The switch comes a day after Gov. Butch Otter told the Associated Taxpayers of Idaho that he’s not planning to propose any tax-relief legislation this year, and education will continue to be his top focus – but that he’ll consider tax-cut proposals from lawmakers if they make it through the Legislature.

“But we don’t believe, never have, that using tax policy to starve government is the right policy to have,” Otter said. “Tax policy should be … based on what is needed.”

Siddoway said, “I have no wish to grow government, but if we’re going to hire people to run our schools and teach our kids, we’ve got to treat those people properly, and to do that, we’ve got to have the revenues available.”
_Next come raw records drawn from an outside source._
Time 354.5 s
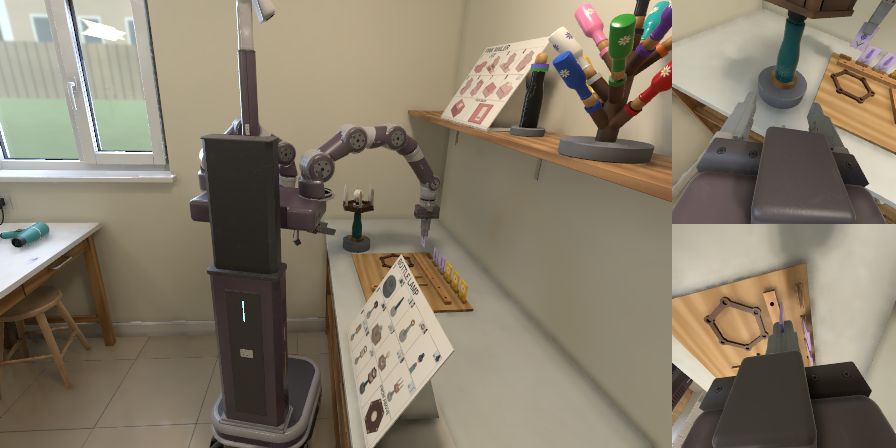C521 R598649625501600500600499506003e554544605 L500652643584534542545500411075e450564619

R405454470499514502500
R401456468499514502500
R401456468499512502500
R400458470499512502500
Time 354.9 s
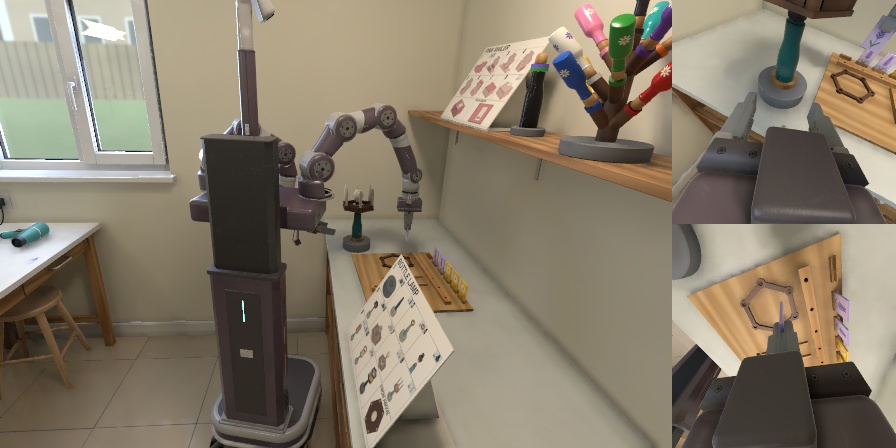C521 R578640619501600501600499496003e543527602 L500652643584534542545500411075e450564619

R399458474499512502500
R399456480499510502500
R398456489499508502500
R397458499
Idaho is in the third year of its five-year plan to improve education; to continue it, lawmakers will need to cover a $58 million increase in funding for teacher pay next year to continue phasing in a new career ladder.
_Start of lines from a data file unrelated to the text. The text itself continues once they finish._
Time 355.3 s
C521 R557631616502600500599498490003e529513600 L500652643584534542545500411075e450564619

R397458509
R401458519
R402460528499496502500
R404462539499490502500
The panel that Siddoway will now chair previously was chaired by Sen. Curt McKenzie, who left the Senate to make an unsuccessful run for the Idaho Supreme Court.

North Idaho Panhandle lawmakers emerged from Thursday’s organizational session of the Legislature with the same number of committee chairmanships as the year before – Sen. Shawn Keough, R-Sandpoint, and House Business Chairman Vito Barbieri, R-Dalton Gardens, will keep their chairmanships – but picked up four additional vice-chairmanships, two in the Senate and two in the House.

Sen. Mary Souza, R-Coeur d’Alene, will become vice-chair of the Senate Health and Welfare Committee, and Sen. Bob Nonini, R-Coeur d’Alene, will be vice-chair of the Senate Transportation Committee.

Rep. Luke Malek, R-Coeur d’Alene, is the new vice-chair of the House Judiciary Committee, and Rep. Eric Redman, R-Athol, will be vice-chair of the House Local Government Committee.

“It’ll be a new experience and I appreciate the honor – I’ll do the best I can,” Redman said.

The turnover on the budget-writing Joint Finance-Appropriations Committee – half the panel will be new next year – included the addition of two second-term North Idaho lawmakers: Souza and Rep. Sage Dixon, R-Ponderay.

Souza said she’s ready for the new assignment, which is among the most demanding roles in the Legislature. “I’ve been told that you learn a lot about how the Legislature works, how the state works,” she said.

Keough, who will continue to serve as JFAC co-chair, said she’s pleased with her new committee. “They’re all smart, intelligent,” she said. “It’ll bring some different perspectives.”

Sen. Steve Bair, R-Blackfoot, will continue as chair of the Senate Resources Committee, despite a request to legislative leaders from 14 former Idaho Fish and Game commissioners that he be replaced in that position. The former commissioners differ with Bair over his support for auctioning off more hunting tags to the highest bidders.

Rep. Julie VanOrden, R-Pingree, will be the new House education chair, moving up from the vice-chair spot. She succeeds former Rep. Reed DeMordaunt, R-Eagle, who didn’t seek re-election and whose former seat was won by his wife, Gayann DeMordaunt.

New Rep. Paul Amador, R-Coeur d’Alene, drew assignments to the education, agriculture and judiciary committees in the House. “I think they’re great,” he said. “I told Speaker (Scott) Bedke a couple days ago, ‘Put me anywhere you need me.’ I’m here to serve the state.”